スノッブで皮肉屋のゲイ。社交的だけど内気で、攻撃的だけど小心者。他者に対する鋭い観察眼をもちながら、同時にダダ漏れしてしまう強いうぬぼれ。そして、やがてアルコールに溺れ、人生を消耗していく天才像にうっとりしてしまった。新年早々、没入できるものが見つかって、ちょっと幸せ。
アル中のカポーティは、昼夜酒を手放さないだらしないヤツだが、女性的な所作(←誇張されている)で軽めに握るグラスはすごく高級そうで、ジントニックにはいつもライムが入っているところがいい。
また、セレブが集まるパーティーでも、同性の恋人とバカンスを楽しむスペインでも、夜行列車での就寝時でも(パジャマが可愛い)、凶悪殺人犯ペリー・スミスが収監されている独房でも、カポーティは常におシャレに気を抜かない。
カポーティに心酔してしまうのは、知的で怜悧でおもいっきりぶっ壊れているからだ。突き抜けたゲイの天才作家は、マリリン・モンローやエリザベス・テイラーのみならず、70年の時を超えて、東京のフツー過ぎる会社員をも魅了している。
そこで、私なりに映画鑑賞のポイントを考えてみた。
会社や日常生活の中では、まあまあ頭が良くて、人当たりが良くて、それなりにバカで性格のゆがんだ、“フツー”に囲まれて監視され、当たり障りない人生を生きているのだから、映画ではわざわざフツーを観賞する必要はない。
ぶっ飛んだバカと天才、比類なき意地悪さと優しさ、またはその両方を包含するキャラクターを観賞し、その間だけ、凡庸な自分の中に彼らを棲まわせ、飼ってみることにした。
ちなみに、フィリップ・シーモア・ホフマンは、この作品でアカデミー賞を受賞したが、40代半ばでヘロインのオーバードースで亡くなった。

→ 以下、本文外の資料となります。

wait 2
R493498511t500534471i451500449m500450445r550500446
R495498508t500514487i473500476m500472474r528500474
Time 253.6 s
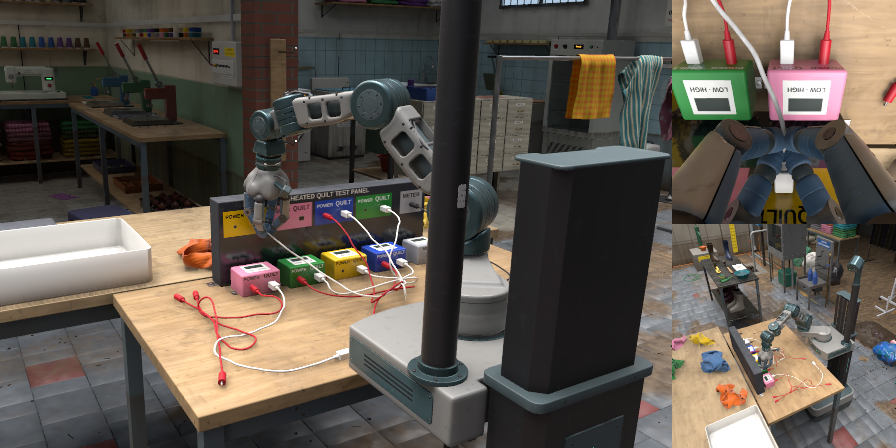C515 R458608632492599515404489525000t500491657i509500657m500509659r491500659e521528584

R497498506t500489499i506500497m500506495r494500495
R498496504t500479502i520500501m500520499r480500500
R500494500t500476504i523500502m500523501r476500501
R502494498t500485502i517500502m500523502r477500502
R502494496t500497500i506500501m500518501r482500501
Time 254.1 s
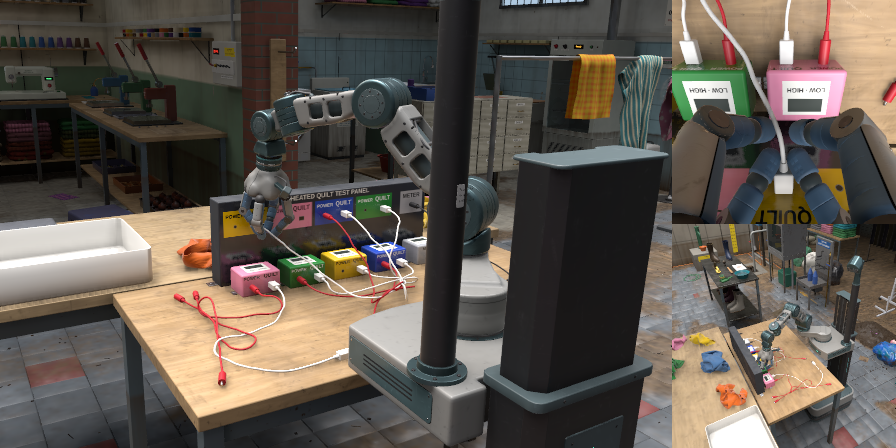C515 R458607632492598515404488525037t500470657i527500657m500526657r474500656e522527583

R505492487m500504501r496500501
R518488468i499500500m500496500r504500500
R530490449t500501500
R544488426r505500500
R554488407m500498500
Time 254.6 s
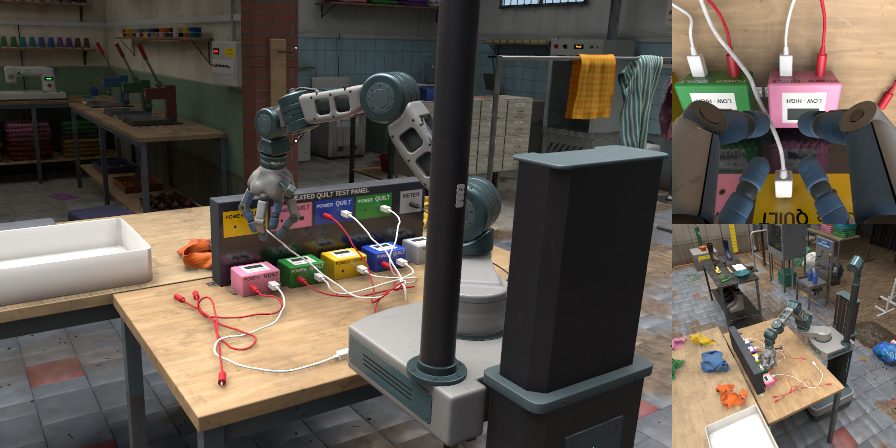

まるで、カポーティの人生を仮託したみたいだ。
他の出演作品を全部観ているわけではないけど、きっと、彼はこの映画に出るために俳優になったんじゃないかと思うほど、中毒性がある。
カポーティを演じるうちに、カポーティに憑依され、飲み込まれ、黄泉の国に連れていかれたのではないかと勝手に想像している。
また、昨夜は小説の『冷血』も読み返してみた。映画の情景と照合しながら、50~60年代のカンザスの描写-独善的で排他的、信心深くて非合理的、金を渇望しながらもそれを忌み嫌う市民-が楽しめた。
本当は翻訳ではなく、原文で読んでみるのがいいと思う。(私の英語力では、読めないけど…)
そういえば、私の大学時代のゼミの友人は、『冷血』を卒論のテーマにしていたけど、まだ大学に記録が残っていたら、それを読んでみたいな。22歳の女の子はカポーティの人格をどんな角度で切り取っていたのだろう。
日本語で出版されたカポーティの本は私の書棚にだいたい揃っている(はず)。引っ越しで少し捨てたけど、買い足しながら、順番に読んでいこう。
それから、映画や小説で「超絶イヤな奴だけど魅力的」なキャラに出会ったら、備忘録としてnoteに書き留めていく。その結果、世界のどこかにいる、自分と同じ感情の隠れ家を持っている人とつながれたらうれしい。
これが私の今年(2019年)の抱負。